If successful, the Welsh claimant would have fraudulently received a £6,680 pay out
A Crown Court in Wales sentenced a fraudster to 200 hours of community service after a criminal investigation found that he had deliberately banged his knee five times on a paving stone in order to make a personal injury claim.
Malcolm Harrison, 41, was sentenced by Merthyr Tydfil Crown Court last Friday. He received a two-year community order, 200 hours of community service and a £1,000 fine to cover costs for making a fraudulent personal injury claim.
Injured party
Harrison had submitted a personal injury claim to insurer NIG, stating that a paving stone had cracked underfoot as he jogged back to his block of flats – he said this caused him to fall over and injure his knee.
However, NIG refused the claim after gaining CCTV footage from the housing association for the block of flats.
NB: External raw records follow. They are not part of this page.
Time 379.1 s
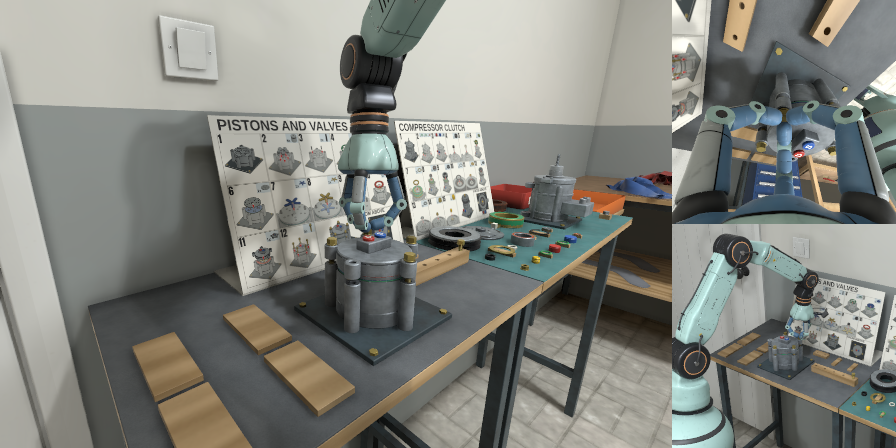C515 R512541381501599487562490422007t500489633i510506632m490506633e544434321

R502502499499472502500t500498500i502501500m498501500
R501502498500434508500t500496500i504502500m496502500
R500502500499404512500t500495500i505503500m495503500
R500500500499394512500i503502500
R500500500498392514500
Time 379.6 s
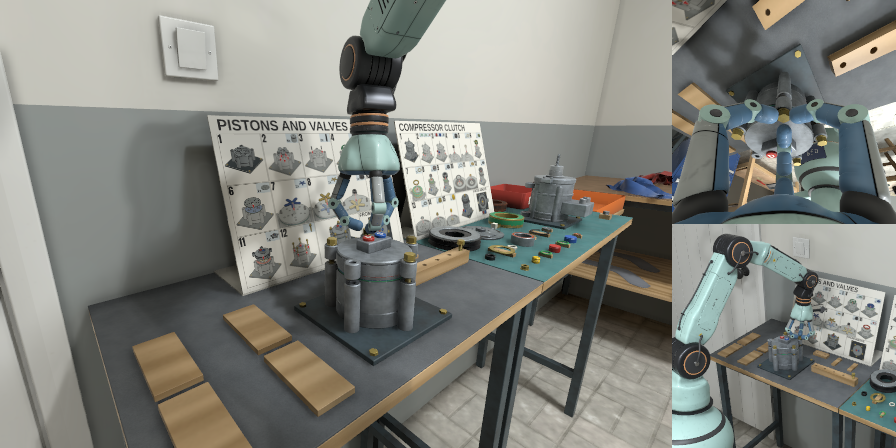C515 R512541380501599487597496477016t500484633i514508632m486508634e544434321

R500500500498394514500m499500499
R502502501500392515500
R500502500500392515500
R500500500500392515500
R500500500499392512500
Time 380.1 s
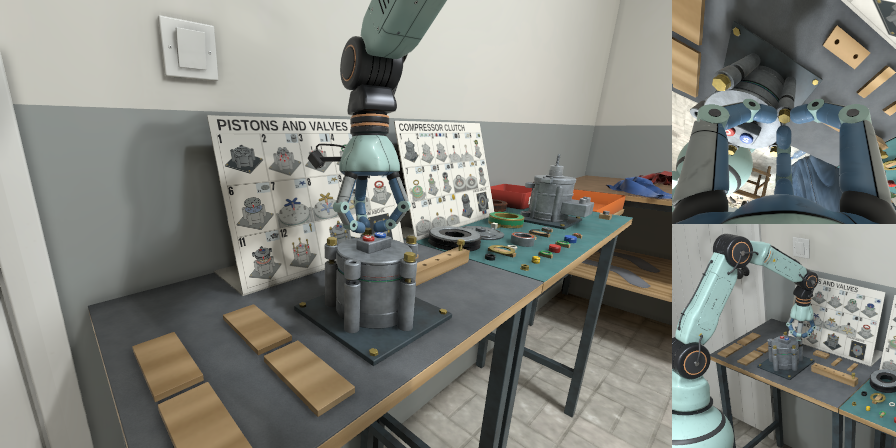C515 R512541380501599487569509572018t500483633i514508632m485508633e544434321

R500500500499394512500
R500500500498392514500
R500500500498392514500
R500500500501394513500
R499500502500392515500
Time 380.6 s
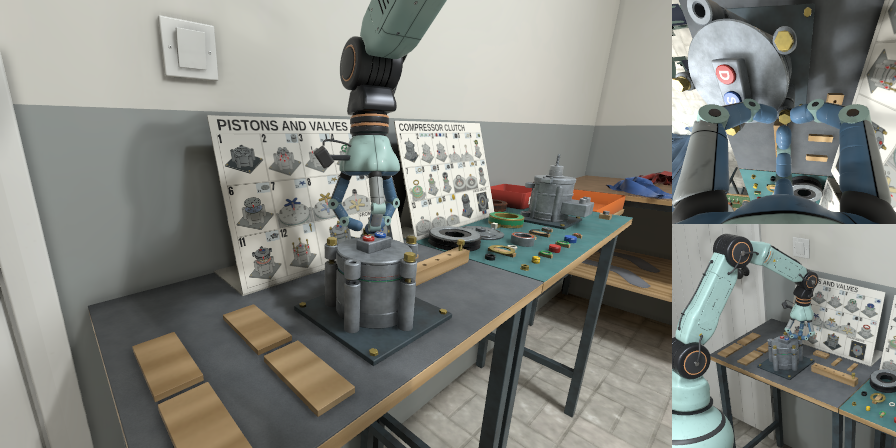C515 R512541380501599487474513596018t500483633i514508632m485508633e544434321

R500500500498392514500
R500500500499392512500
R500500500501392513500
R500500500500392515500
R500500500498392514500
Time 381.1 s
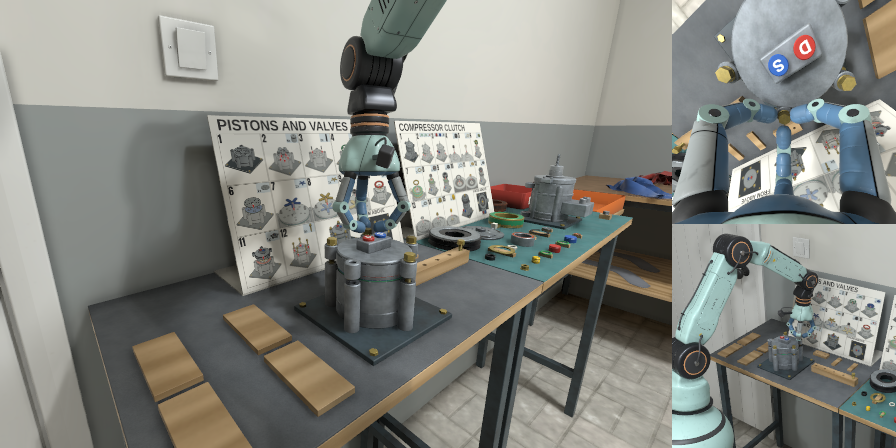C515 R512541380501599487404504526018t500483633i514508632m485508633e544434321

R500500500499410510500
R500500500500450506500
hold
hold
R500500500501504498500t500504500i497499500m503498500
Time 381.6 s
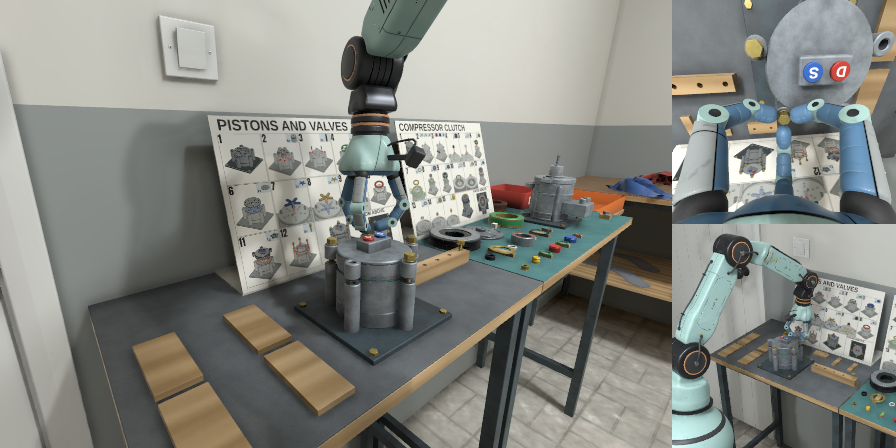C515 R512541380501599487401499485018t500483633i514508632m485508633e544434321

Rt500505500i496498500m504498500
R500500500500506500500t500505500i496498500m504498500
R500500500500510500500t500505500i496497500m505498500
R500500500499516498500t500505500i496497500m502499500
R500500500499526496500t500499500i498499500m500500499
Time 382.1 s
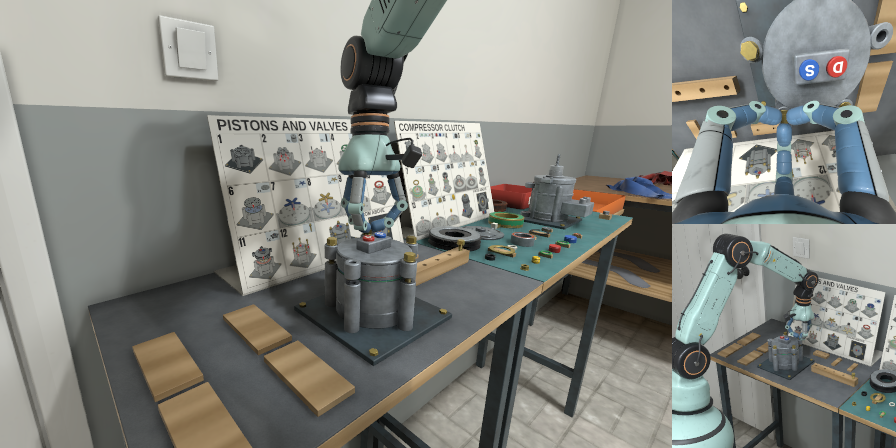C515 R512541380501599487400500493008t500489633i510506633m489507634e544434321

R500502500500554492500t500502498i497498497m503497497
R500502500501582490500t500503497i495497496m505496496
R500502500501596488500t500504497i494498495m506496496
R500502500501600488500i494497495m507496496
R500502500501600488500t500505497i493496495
This showed Harrison purposely banging his knee on the ground to cause injury.
The footage additionally showed Harrison standing on the cracked paving stone in order to break it further.
When Harrison spotted the CCTV camera, he started to hop on one leg to demonstrate his injury.
NIG referred the case to The City of London Police’s Insurance Fraud Enforcement Department (IFED), which launched a criminal investigation. Harrison disputed NIG’s decision during this process and stood by his claim.
Harrison maintained that he tripped and fell just out of the CCTV’s line of vision. He said that he did not deliberately injury himself but was instead testing the other paving stones.
Sending a message
Although a trial date was set, a few weeks prior to proceedings starting, Harrison changed his plea from not guilty to guilty. He was therefore charged with one count of fraud by false representation.
If his claim has been successful, Harrison would have received £6,680.
Rob Smart, head of claims at NIG, said: “Tackling insurance fraud remains a priority for the industry and we hope that [this] sentencing sends out a strong message to others who may be thinking of committing fraud in the future.
“It’s very sad to see the lengths that some people will go to make a false claim, but we will continue to work closely with the police to ensure these types of claims are exposed.
“Insurance fraud increases the premiums for honest customers and costs the industry millions of pounds a year.”